The main problem I see is that you have to be/do all of that at once, or have at least one other person that's equally committed to your project. And that with almost no financing and huge amounts of risk. That is pretty hard.
> ... do all of that at once ... with almost no financing and huge amounts of risk
Yeah, that is what I wanted to say (but my thoughts went too far away while I was writing my post :-) )
So, do you think the situation for us is better now?
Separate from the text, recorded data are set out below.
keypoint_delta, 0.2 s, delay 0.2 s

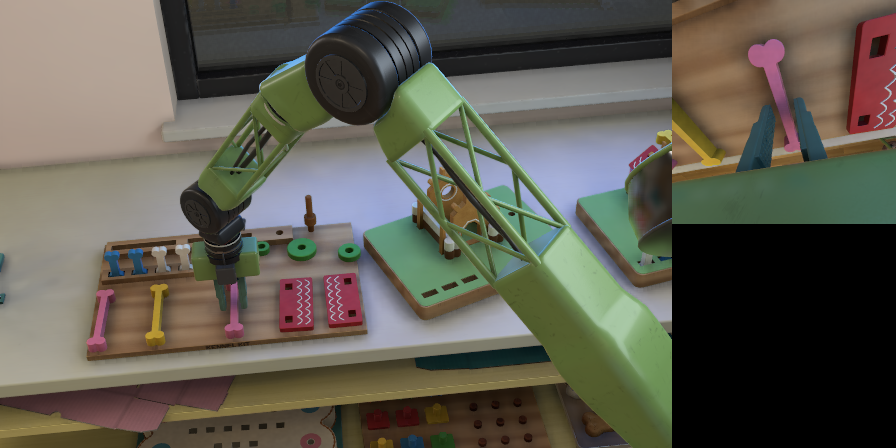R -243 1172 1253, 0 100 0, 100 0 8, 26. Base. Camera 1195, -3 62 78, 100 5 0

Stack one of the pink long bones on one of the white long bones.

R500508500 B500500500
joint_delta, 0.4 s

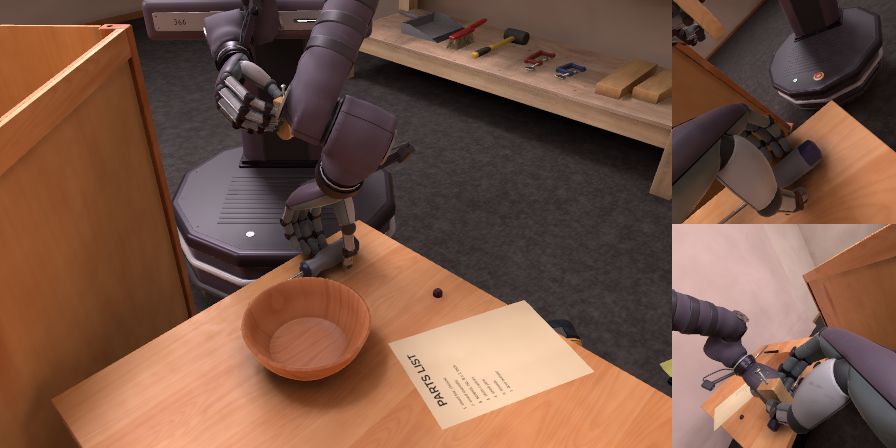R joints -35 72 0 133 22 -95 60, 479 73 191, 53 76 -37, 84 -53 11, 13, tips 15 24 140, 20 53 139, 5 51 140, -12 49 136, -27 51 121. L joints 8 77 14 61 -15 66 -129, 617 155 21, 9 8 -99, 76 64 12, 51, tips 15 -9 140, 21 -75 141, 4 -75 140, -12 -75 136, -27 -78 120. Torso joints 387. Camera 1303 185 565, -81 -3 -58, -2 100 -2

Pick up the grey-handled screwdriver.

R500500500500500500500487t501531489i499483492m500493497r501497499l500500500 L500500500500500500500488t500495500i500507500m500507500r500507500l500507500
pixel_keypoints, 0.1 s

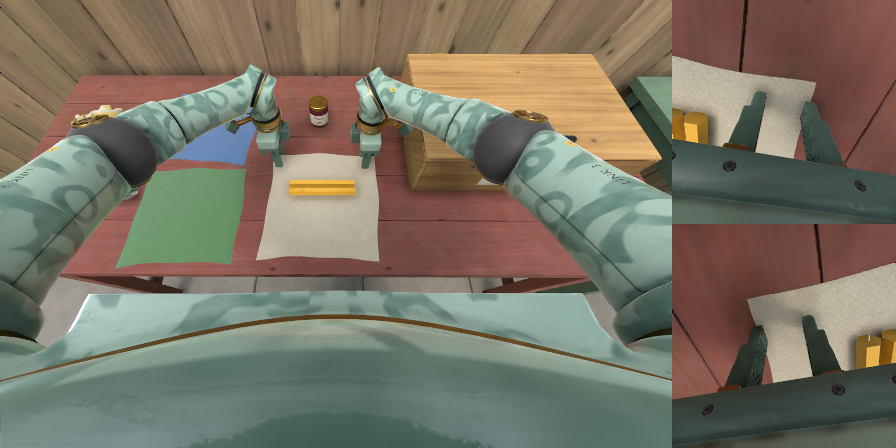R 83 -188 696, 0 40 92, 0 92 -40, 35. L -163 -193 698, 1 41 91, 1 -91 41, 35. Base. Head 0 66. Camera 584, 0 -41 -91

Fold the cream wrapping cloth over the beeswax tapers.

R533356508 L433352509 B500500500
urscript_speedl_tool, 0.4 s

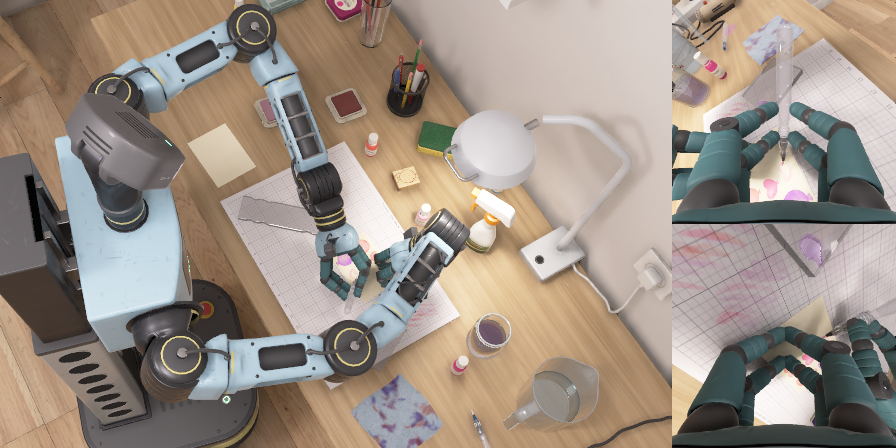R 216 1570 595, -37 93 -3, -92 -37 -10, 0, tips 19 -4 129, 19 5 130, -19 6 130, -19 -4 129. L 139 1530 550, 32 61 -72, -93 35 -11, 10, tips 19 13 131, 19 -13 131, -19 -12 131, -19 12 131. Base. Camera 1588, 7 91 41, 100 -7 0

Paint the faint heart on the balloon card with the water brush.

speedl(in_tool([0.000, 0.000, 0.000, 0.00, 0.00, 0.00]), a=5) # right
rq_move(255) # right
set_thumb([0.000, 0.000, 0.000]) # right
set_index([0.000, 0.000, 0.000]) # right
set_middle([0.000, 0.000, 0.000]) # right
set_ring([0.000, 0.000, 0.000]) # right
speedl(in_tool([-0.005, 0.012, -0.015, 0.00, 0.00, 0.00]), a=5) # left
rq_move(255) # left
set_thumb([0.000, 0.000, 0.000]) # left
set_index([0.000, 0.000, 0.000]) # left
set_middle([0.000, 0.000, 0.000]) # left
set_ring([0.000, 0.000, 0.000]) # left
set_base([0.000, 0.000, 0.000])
> That’s probably why the indies seem so happy whenever you see them all together at GDC, and why one of the only things that seems to make them mad is if you tell them they’ll be working for Zynga someday.
Heh.
I somehow felt sorry for Matthes while reading this article - the image of the gamer how it is described in the article doesn't seem to be too different of what we know from the clonk community. After all, if commercial or not, often there is a lot of Herzblut (~commitment) in a game and of course it will hurt the developers to only read gamers bitching about the game. I can imagine that it is much worse within the "core gaming" communities than with an indie game like Clonk though.